Die PTBS besteht derzeit aber beim Kläger nicht mehr. Nach den Ausführungen von Dr. B habe sich zum Zeitpunkt der von ihm vorgenommen Untersuchung am 21. Oktober 2017 auf psychiatrischem oder psychosomatischen Fachgebiet keine Beschwerdesymptomatik mehr feststellen lassen, die Ausdruck einer Erkrankung sei. Dr. M hat bei der Untersuchung des Klägers am 19. März 2021 ebenfalls keine Diagnosen auf psychiatrisch-neurologischem Fachgebiet stellen können. Die Fortdauer der Erkrankung wird vom Kläger auch nicht geltend gemacht. Bis zu welchem Zeitpunkt die Diagnose zu stellen war, ob und ggf. für welchen Zeitraum hieraus eine Arbeitsunfähigkeit oder Minderung der Erwerbsfähigkeit folgte, bedarf im vorliegenden Verfahren, das allein die Feststellung des Arbeitsunfalls und der PTBS als Unfallfolge betrifft, keiner Entscheidung.

 

Die Kostenentscheidung beruht auf § 193 SGG und folgt dem Ausgang des Verfahrens in der Sache.
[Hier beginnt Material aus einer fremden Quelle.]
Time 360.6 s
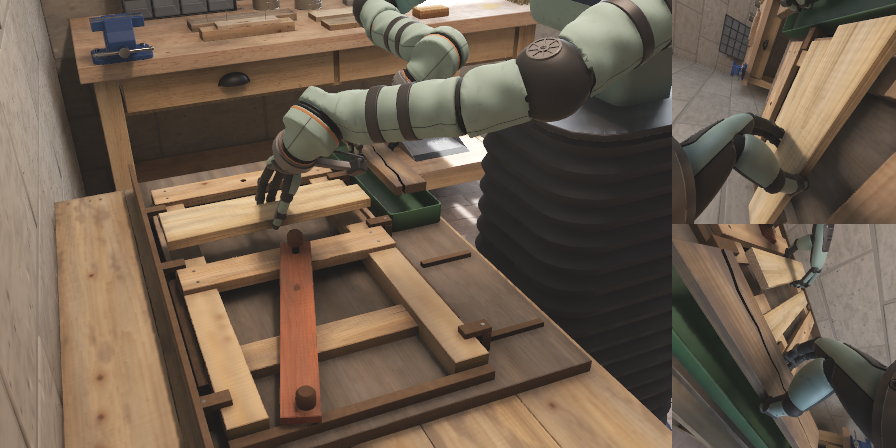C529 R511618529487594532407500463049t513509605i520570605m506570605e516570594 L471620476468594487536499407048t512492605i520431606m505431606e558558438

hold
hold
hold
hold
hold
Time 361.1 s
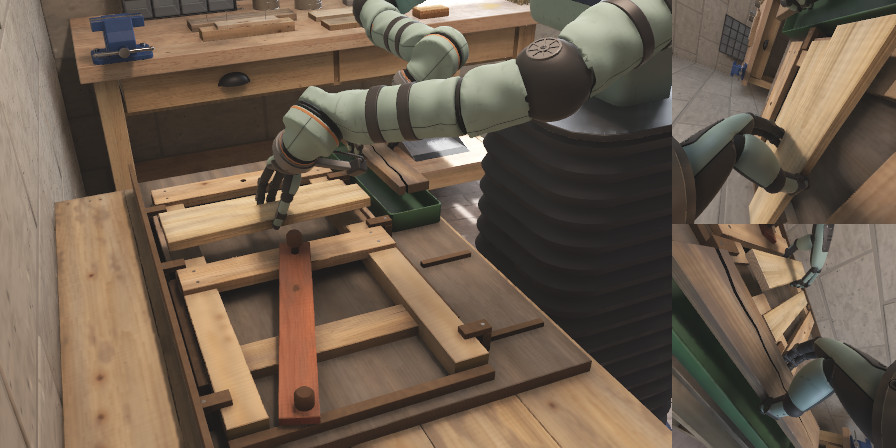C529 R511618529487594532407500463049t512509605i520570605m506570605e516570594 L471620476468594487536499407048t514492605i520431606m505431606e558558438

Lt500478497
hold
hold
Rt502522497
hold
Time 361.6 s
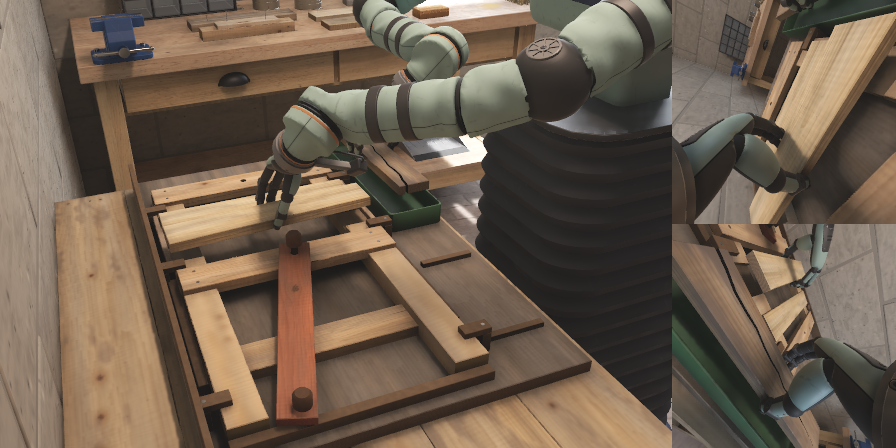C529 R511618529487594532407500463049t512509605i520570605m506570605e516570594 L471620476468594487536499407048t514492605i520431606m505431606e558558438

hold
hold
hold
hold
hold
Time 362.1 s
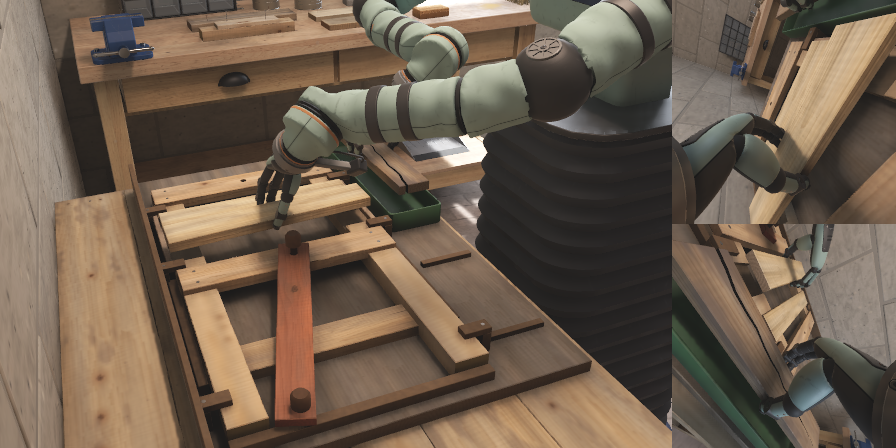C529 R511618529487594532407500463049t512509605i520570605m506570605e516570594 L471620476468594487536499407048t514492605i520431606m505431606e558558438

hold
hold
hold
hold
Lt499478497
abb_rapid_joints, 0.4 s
Der Kläger hat zwar voll obsiegt, soweit er die Verpflichtung der Beklagten zur Feststellung eines Arbeitsunfalls und des Vorliegens einer PTBS begehrt hat. Die Feststellung der PTBS ist aber insoweit beschränkt, dass sie zwischenzeitlich ausgeheilt ist. Daher liegt eine teilweise Berufungszurückweisung vor, die sich auch in der Kostenentscheidung wiederspiegelt.

 

Gründe für die Zulassung der Revision liegen nicht vor. Es besteht insbesondere keine entgegenstehende Rechtsprechung des BSG. Die Frage nach der Erforderlichkeit des Erstschadens lässt sich ohne weiteres aus der bisherigen Rechtsprechung zum Unfallversicherungsrecht herleiten.